En mis años de estudiante se vinieron a vivir dentro de mí. Alegremente. En el aire confiado de la juventud. Viejo caserón de San Isidro salmantino donde mi carrera estudié. Ellos. Hans Kelsen y Fray Francisco de Vitoria. Rudolf von Ihering y Cesare Beccaría. Ellos y una fe ciega en el derecho como ciencia. Como camino de perfección. Como aspiración de ayer y para siempre. Ellos. Ellos y Don Joaquín Garrigues Díaz-Cañabate. Por ejemplo. Como ejemplo.

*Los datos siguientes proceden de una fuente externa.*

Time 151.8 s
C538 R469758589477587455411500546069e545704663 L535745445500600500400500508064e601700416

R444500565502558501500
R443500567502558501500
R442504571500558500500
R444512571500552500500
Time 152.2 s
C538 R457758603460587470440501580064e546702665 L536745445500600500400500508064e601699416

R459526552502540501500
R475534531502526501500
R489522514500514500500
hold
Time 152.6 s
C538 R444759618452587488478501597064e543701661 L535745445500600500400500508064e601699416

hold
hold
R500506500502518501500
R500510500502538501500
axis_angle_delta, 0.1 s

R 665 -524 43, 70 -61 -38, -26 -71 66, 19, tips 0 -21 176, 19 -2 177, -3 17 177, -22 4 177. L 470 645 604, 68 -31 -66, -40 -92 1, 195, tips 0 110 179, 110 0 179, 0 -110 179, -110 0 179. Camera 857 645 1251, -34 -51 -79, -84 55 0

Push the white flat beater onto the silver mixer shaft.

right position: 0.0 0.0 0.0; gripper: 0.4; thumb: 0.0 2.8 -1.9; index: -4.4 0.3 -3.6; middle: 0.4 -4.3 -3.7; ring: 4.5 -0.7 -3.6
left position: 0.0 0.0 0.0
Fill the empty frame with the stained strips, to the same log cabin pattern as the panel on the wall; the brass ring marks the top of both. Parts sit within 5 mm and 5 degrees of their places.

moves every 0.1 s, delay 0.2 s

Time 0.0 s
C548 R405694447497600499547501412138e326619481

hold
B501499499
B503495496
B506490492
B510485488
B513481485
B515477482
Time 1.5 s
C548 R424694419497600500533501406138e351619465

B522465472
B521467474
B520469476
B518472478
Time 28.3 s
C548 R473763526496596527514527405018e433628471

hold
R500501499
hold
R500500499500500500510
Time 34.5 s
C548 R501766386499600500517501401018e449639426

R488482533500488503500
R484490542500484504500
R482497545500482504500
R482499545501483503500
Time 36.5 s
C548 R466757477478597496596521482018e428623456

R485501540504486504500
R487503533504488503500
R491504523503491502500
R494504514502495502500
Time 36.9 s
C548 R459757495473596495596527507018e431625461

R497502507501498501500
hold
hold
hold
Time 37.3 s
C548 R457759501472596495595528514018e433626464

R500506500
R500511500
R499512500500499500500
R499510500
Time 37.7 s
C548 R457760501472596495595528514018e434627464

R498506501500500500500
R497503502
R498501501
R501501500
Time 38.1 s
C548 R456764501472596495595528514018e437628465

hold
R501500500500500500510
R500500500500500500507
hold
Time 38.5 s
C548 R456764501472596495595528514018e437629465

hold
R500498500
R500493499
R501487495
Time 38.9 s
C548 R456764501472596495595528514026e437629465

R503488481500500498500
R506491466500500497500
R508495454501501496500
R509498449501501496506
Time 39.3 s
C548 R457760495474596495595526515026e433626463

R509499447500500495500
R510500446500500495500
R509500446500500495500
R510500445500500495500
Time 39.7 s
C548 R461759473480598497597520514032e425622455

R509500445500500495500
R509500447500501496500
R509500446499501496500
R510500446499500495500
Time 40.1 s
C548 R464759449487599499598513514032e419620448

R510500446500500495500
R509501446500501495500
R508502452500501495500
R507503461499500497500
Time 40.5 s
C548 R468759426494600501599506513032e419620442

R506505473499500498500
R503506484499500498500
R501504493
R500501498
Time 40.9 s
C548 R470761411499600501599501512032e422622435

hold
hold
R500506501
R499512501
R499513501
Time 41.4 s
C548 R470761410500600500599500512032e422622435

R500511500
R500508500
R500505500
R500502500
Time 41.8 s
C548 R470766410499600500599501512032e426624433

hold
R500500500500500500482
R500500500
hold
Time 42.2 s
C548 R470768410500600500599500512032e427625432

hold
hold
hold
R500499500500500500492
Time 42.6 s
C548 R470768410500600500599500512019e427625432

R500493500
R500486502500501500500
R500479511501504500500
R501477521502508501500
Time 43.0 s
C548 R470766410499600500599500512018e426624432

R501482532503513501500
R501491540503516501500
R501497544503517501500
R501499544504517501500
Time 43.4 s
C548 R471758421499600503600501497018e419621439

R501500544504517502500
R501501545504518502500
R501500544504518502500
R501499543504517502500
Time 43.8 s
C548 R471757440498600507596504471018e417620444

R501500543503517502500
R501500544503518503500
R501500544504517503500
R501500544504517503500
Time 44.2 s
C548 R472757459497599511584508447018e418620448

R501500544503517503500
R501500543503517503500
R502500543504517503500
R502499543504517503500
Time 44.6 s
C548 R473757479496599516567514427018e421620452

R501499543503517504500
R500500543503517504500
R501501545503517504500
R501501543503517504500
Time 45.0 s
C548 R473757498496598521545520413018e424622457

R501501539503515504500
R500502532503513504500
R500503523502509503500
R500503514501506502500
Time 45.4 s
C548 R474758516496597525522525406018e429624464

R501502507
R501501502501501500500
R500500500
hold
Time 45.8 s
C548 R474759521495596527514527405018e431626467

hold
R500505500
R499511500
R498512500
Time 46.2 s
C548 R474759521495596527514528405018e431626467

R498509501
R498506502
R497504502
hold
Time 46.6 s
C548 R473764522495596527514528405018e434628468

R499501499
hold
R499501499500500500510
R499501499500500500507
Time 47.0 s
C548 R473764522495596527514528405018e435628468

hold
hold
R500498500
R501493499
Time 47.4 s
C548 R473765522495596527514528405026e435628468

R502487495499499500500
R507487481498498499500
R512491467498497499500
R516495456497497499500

Y luego esto. Los bárbaros. Los que todo lo atropellan. Mitad odio, mitad ignorancia. El odio se lo daba por bandera, pero la ignorancia, al menos tanta ignorancia y tan atrevida, me pasma. En menos no se puede más. La llamada ley Montero, la del solo sí es sí es un portento de parto de los montes. Un aberración jurídica. Un despropósito. Un parto aborto.

¿Quién redacta las leyes? De tanto repetir en la facultad que las leyes las aprueba el poder legislativo concluí, erróneamente, que los parlamentarios, a escondidas, a horas muertas, en soledad, también las redactaban. Pero vino a mí don Joaquín Garrigues y me sacó del error. En el caserón de San Isidro me enseñaron que había leyes como templos; leyes magníficas, obras jurídicas redactadas con detalle de orfebre, textos dignos de admiración. Por ejemplo aquella ley de Sociedades Anónimas de 1951 que redactó Joaquín Garrigues, catedrático de Derecho Mercantil de la Complutense.

Y ahora este parto aborto. ¿Qué bárbaro redactó esa ley? ¡Qué triste sainete entre ministros de saldo y esquina! Caldo lavado. Aguachirri intelectual en el campamento monclovita. Eso es lo que se ha instalado en el poder; una mezcla a partes iguales de odio e ignorancia. Montero. Consorte. Atrevida. Ignorante. Supina. Supino despropósito.

Nunca con menos méritos se atropelló más a la razón. Y a la ciencia jurídica. Parece mentira. ¡Pero ha sucedido! En general, toda ignorancia es atrevida. Perfiles de odio. En su caso odio infantil. Como su ignorancia. Parto aborto el parto del anteproyecto de Ley Orgánica de Garantía Integral de la Libertad Sexual. Y, al mismo tiempo, un ejercicio de matonismo huérfano de toda ciencia. Tanto que hasta los mencheviques les han enmendado a los bolcheviques un texto de vergüenza. Un descalabro sin albricia alguna. Un tropel de errores y de lagunas. ¿Palabras de jergas ajenas al diccionario en el texto de una ley? ¿Faltas de ortografía? ¡Qué bochorno! Redacción farragosa, duplicidades, vacíos, incongruencias, corta y pega, indefiniciones, contradicciones,... ¿quién ha redactado semejante despropósito?

¿Una ley? ¡Propaganda desprovista de todo escrúpulo jurídico! Nada más. Eso y un desmedido adanismo. Como si antes de la llegada al poder de la izquierda no se castigaran los delitos contra la libertad sexual. Como si la historia de la igualdad entre varones y hembras principiara el día en que Irene Montero celebró su cumpleaños en dependencias ministeriales. Como si solo a ellos les hubiera sido revelado el misterio del bien y del mal. Mentiras de baba envueltas en lemas punkarras (y borrachos). No estamos antes adalides de las libertades, sino ante liberticidas. Ignorantes, infantiloides si se quiere, pero no por eso menos liberticidas.

Ahora, enfrentado a esta mascarada, recuerdo aquellos días de juventud. Y me pasmo de lo atrevida que sigue siendo la ignorancia. De la impunidad con que inteligencias destartaladas dan tormento al derecho. Del descaro con que se ofende al ordenamiento jurídico. A Kelsen, a Vitoria, a Ihering y a Beccaria. De con qué burda impudicia se deprecia la presunción de inocencia como fundamento del derecho penal. De con qué imprudencia se dejan indefinidos conceptos como el consentimiento expreso. De cómo las sagradas conquistas de la libertad se pisotean cuando se traslada la carga de la prueba al acusado. ¡Bárbara ideología de género!

¿Quién redacta hoy las leyes? Evidentemente juristas dignos de ese nombre, no. Y vuelve a mi memoria Don Joaquín y el caserón de San Isidro y aquella mi fe, hoy marchita, hoy violada, en la igualdad entre hombres y mujeres ante la ley.